Best Strategy Board Games

Teaching gifted students over the years gave me the opportunity to discover the best strategy board games for kids. If the game held their interest, challenged them, and helped develop critical thinking, then it was a winner. It became apparent over the years which were the perennial favorites as students were quick to call “dibs” on certain games.

Overall, these were the best strategy board games and favorites with my students:

Othello: This game is great for new students because it really is a “minute to learn, a lifetime to master”. On each turn, players flank the discs of the opposing player between two of their own. Once captured, the double-sided discs are flipped over and become the opposite color. Our students came up with quick and interesting strategies.


Abalone: Our boy students especially loved to play this game of strategy. This game is very popular in many countries and is easy to learn. Pushing the large marbles is fun, especially when you push your opponent’s marble right off the board! This is a game where it is worth taking the time to make sure children understand the rules. Such as: Two marbles can push one marble and three marbles can push one or two of your opponent’s marbles. However, an equal number of marbles cannot push each other. This can be difficult for younger students to remember, so I made a little reminder card to refer to during play.

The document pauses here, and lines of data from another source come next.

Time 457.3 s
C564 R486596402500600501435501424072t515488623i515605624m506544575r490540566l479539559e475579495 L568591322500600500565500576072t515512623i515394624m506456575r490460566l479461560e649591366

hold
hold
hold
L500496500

Ravensburger Labyrinth:  Labyrinth has been around since the late 80’s and is another favorite of our gifted students. This game of mazes requires planning and the ability to think ahead. Although an older game, the theme of fantasy is current for today’s youth as it features a cast of mythical characters including a dragon, a princess, a ghost, a genie, and flying creatures like bats and owls. This is an action-packed game of mystery.

   
Quarto :  As educators we liked this game for teaching deductive reasoning. Playing pieces have several attributes (color, shape, size, etc) which must be considered in play and this makes the game fun and challenging. The most popular game that uses deductive reasoning is,  Set: The Family Game of Visual Perception, I chose not to list this as a top choice, only because most families already own this card game. However, if you don’t, it is a must have!      

 


Blokus:  The biggest arguments my students had over this game came from disagreements on how to pronounce the name (It’s Block-us). This game is very easy to learn as it really only has one rule–your piece must touch at least one corner of one of your other pieces on the board. This game has several fun variations. It promotes creative thinking, strategy, and is great for encouraging spatial thinking.


No Stress Chess: While chess is a not favorite with all students, those who take to it are passionate about the game. Chess is the most intellectual board game, so why not give children a positive start at developing love for the game with a “no stress” option?

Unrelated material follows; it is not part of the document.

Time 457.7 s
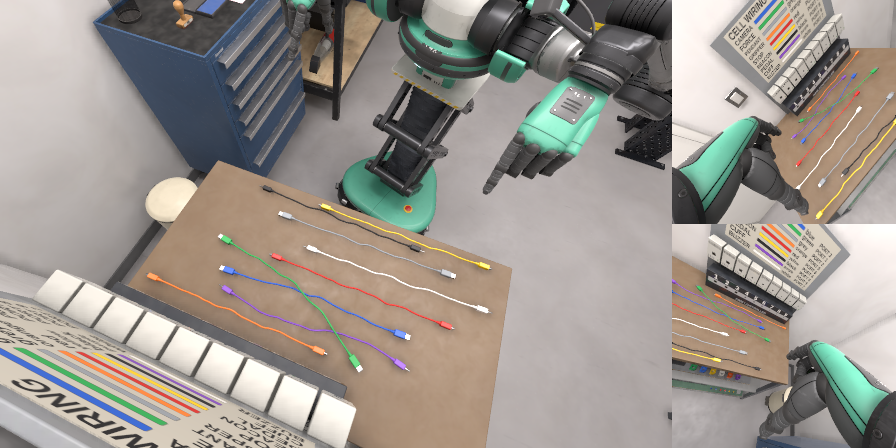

Strategy games can help develop the brain in several ways. These games are great for helping to develop logical thinking. Anyone who has ever tried to deal with the illogical child knows this is a skill worth developing.  Strategy games can also promote our ability to learn from past mistakes. Learning to think a few steps ahead is extremely important in social contexts, especially as children grow into their teens. Of course kids play these games because they’re fun and as teachers we enjoyed playing these games too!

Please take the time to comment on your favorite strategy games below.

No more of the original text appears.